After a Pandemic Pause, ICE Resumes Deportation Arrests
LOS ANGELES — For Alicia Flores Gonzalez, Aug. 4 began like any other day. She dropped her little girl at day care and drove to work at a winery in the Sonoma Valley. But as she was parking her white Toyota Tacoma, she found herself surrounded by several armed men. “What happened? What did I do?” Ms. Flores recalled asking them.
“Hands up! Turn around,” ordered one of the men, who shackled her and escorted her to a van.
Six agents from Immigration and Customs Enforcement in three unmarked vehicles had been deployed to arrest her. Within 24 hours, the 43-year-old single mother of four U.S.-born children had been deported to Mexico. She had lived without legal permission in the United States for 27 years.

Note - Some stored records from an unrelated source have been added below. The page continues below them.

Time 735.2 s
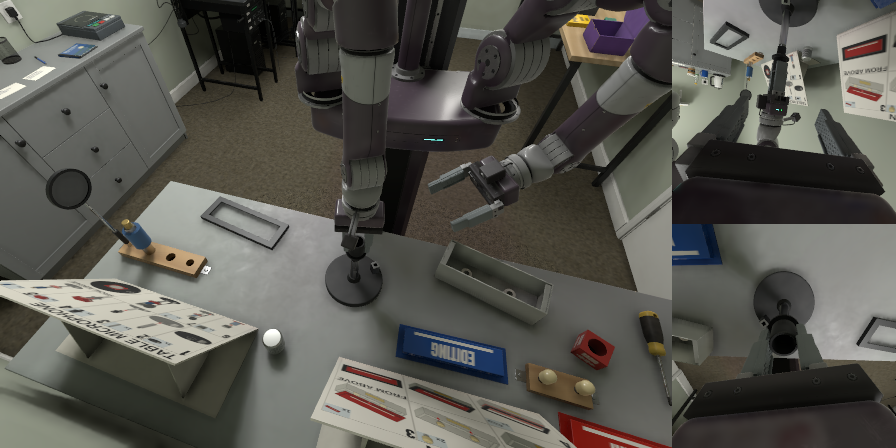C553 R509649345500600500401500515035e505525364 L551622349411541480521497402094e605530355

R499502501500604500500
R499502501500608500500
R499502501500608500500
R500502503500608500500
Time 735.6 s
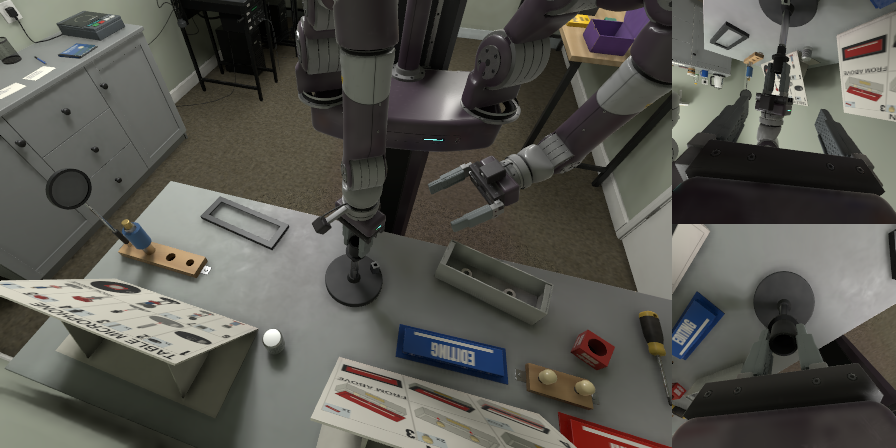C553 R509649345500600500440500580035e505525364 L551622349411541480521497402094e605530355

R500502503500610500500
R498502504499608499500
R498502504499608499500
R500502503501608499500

Ms. Flores was seized during a new nationwide enforcement operation announced this month, the first large-scale arrests and deportations in the interior of the country since the coronavirus pandemic halted field operations for several months. Since mid-July, immigration agents have taken more than 2,000 people into custody from their homes, workplaces and other sites, including a post office, often after staking them out for days.
In Los Angeles, agents made 300 arrests. More than a thousand others were rounded up in New York, Atlanta and Phoenix, as well as in cities in Colorado, Idaho, Montana, Nevada, New Jersey, Utah and Wyoming.